We next investigated the APL specificity of the identified mutations, as compared with other subgroups of acute myeloid leukemias (AMLs). First, we generated a data set of mutations in all the available AML samples (n=206; 196 previously published samples7, 11, 12, 13, 14 and 10 new samples from this study (Supplementary Tables 1 and 2)) and divided the AML samples in different genetic/cytogenetic subgroups: i) samples with mutations of nucleophosmin (NPM1+: 58 cases); ii) normal karyotype without NPM1 mutations (NK-NPM1: 58 cases); iii) complex karyotype (n=22); iv) translocations or inversions affecting CBFB/MYH11 (n=11); v) t(8;21) RUNX1/RUNX1T1 (n=7); vi) trisomy 8 (n=8); vii) MLL-X translocations (n=10). Twenty-seven cases did not fall into any of these categories (‘Other’). As for PML-RARA, indirect evidence from mouse models suggests that mutated NPM115 and fusion proteins of CBFB, RUNX1 and MLL are initiating mutations for AMLs (reviewed in McCormack et al.8).

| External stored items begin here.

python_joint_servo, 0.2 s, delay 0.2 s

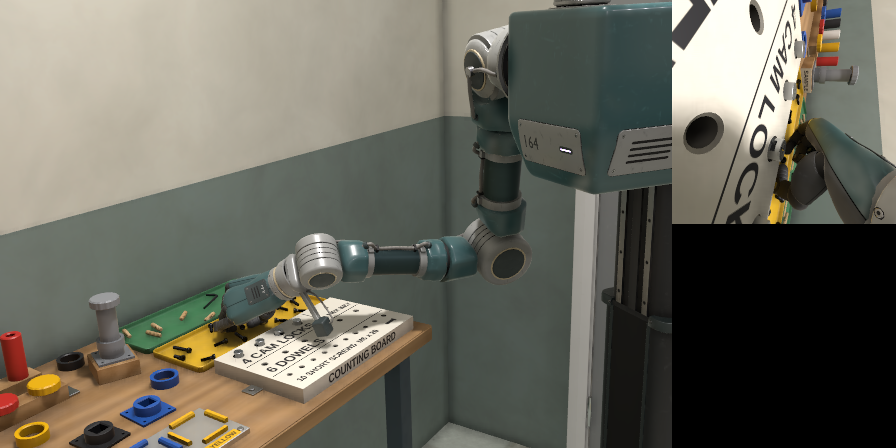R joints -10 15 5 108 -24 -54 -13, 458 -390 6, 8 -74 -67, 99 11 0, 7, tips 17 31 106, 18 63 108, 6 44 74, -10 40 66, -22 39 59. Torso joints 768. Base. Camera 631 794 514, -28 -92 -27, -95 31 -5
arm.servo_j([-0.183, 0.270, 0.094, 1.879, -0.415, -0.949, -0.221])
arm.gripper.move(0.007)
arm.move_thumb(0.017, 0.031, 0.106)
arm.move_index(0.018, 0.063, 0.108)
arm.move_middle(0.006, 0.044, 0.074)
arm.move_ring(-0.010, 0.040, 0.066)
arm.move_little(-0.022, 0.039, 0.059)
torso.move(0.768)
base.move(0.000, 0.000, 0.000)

AML mutations were separately analyzed in each of the AML subgroups. We found a total of 1360 mutated genes (9 mutations per case), of which 153 were recurrently mutated (2 patients in the same subgroup) and 40 showed a significantly higher mutation rate (q<0.005; Table 2 and Supplementary Table 3). Notably, included in the 40 genes were 21 of the 22 significantly mutated genes identified in a recent analysis of 200 AMLs (also part of our data set7), and additional mutated genes critical for AMLs (BCOR, ASXL1, GATA2, SUZ12 and DDX41) or for selected epithelial cancers (CTCF, PLCE1 and CHD4). The most frequently mutated genes were also significantly associated with specific AML subgroups: FLT3, IDH1, DNMT3A and PTPN11 with NPM1+ AMLs; RUNX1, CEBPA and GATA2 with NK-NPM1 AMLs; TP53 with AMLs with complex karyotypes; KIT with CBFB/MYH11 AMLs; IDH1 with AMLs with trisomy 8 (Table 2). Moreover, mutations in SF3B1, PTPN11, DNAH9, are present in both human and mouse leukemias.

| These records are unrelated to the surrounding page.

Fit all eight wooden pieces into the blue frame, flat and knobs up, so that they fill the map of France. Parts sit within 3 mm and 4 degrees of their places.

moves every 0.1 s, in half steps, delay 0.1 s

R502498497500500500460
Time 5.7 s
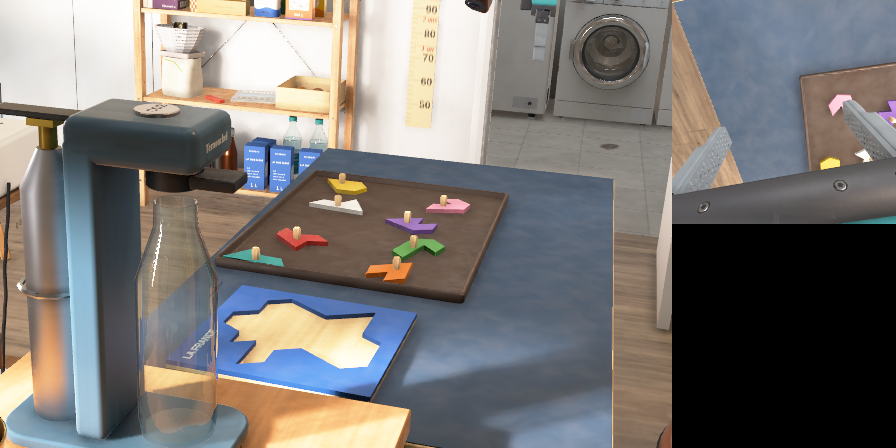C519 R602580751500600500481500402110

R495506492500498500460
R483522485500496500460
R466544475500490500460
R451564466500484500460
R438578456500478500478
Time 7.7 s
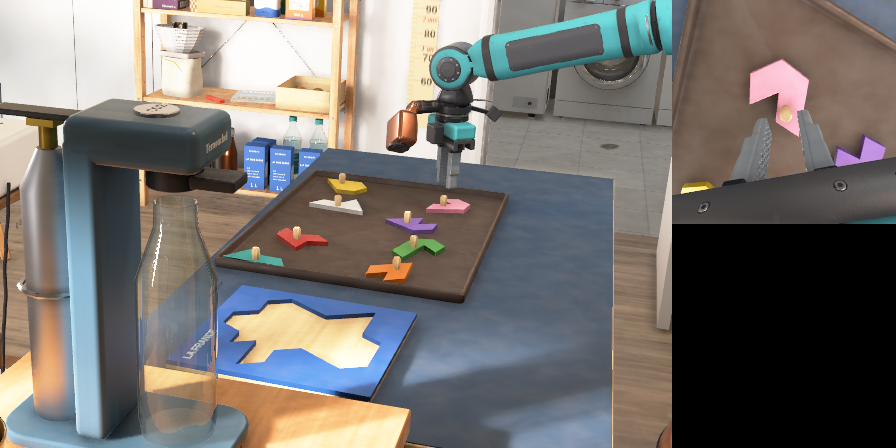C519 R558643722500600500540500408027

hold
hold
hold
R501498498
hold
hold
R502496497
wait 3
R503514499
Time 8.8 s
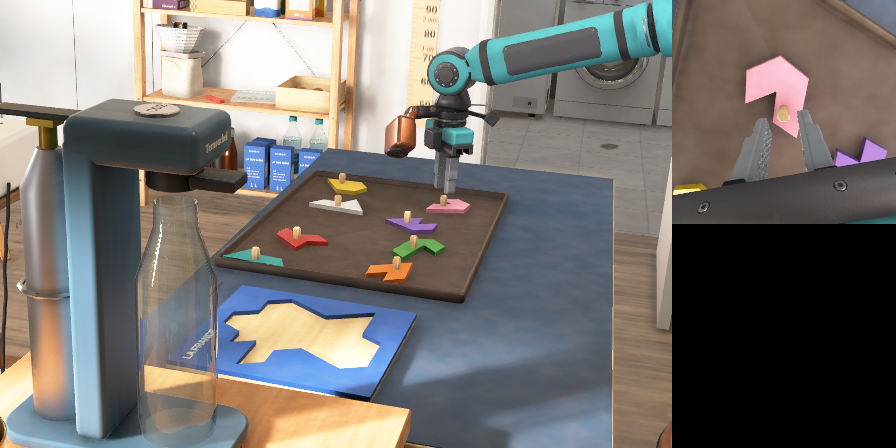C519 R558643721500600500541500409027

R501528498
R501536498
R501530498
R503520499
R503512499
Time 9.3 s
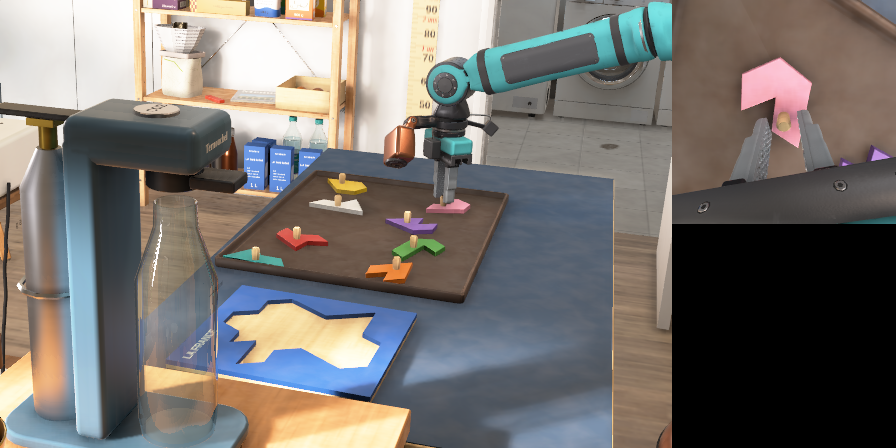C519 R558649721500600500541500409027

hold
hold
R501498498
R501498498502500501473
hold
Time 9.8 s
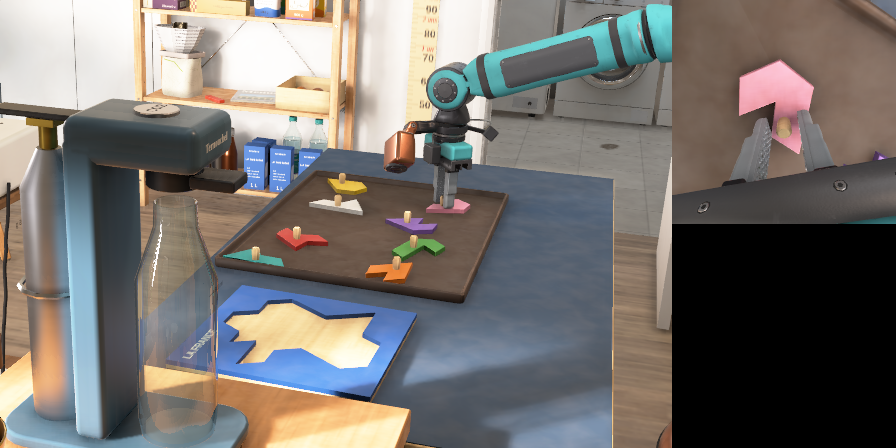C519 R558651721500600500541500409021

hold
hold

We then analyzed the distribution of the significantly mutated APL and AML genes (n=44) across all samples (n=239). Twenty-eight genes (64%) were mutated in more than one cytogenetic subgroup, covering 383 of the 416 mutations identified in all samples (92%). In the remaining 16 genes (36%), mutations were instead associated with a specific subgroup, corresponding to just 33 of the identified mutations (8%) and suggesting that subgroup specificity might be due to their low frequency. Indeed, we found a significant correlation between frequency of mutations per gene and numbers of subgroups where it is mutated (Spearman’s coefficient value of 0.93). As regards APLs, 5 of the 8 significantly mutated genes were also found in other AML cytogenetic subgroups (FLT3; WT1; KRAS; CSMD1 and DDR2), covering a total of 100 mutations, while 3 (CALR; REV3L and TCERG1L) were only found in APLs, covering 6 mutations. Three genes that were found significantly mutated in other AML subgroups were also mutated in APLs (PHF6, FAM5C and PTPN11).

Together, these results imply that different myeloid leukemias, including APLs, share the same subset of cooperating mutations, and are consistent with a scenario whereby specific initiating mutations interact with a common pool of highly heterogeneous, yet phenotypically equivalent, cooperating mutations. Indirect evidence, however, suggests that the pool of cooperating mutations in AMLs is not yet entirely defined, and that sequencing of additional AMLs is needed. In fact, due to the limited size of some samples (for example, in selected AML subgroups such as those with rearrangements of CBFB, RUNX1 or MLL), it is likely that our statistical analyses do not allow the identification of all the driver mutations in AML. Among all the mutated genes (n=1559), 3% (n=45) were mutated at statistically significant frequency (driver mutations). Among the others (passenger mutations), however, we identified mutations that have been causally implicated in the pathogenesis of AMLs (for example, ETV6, JAK2, NOTCH1, NUMA1, PRDM16, CBL, CBFB, CHIC2, ELF4, NSD1 and PDGFRB) or other cancers (for example, PTEN, MYC, ARID1A, SF3B1, EGFR, NF1, THRAP3, MED12, KDR, IKZF1, DAXX and SETD2).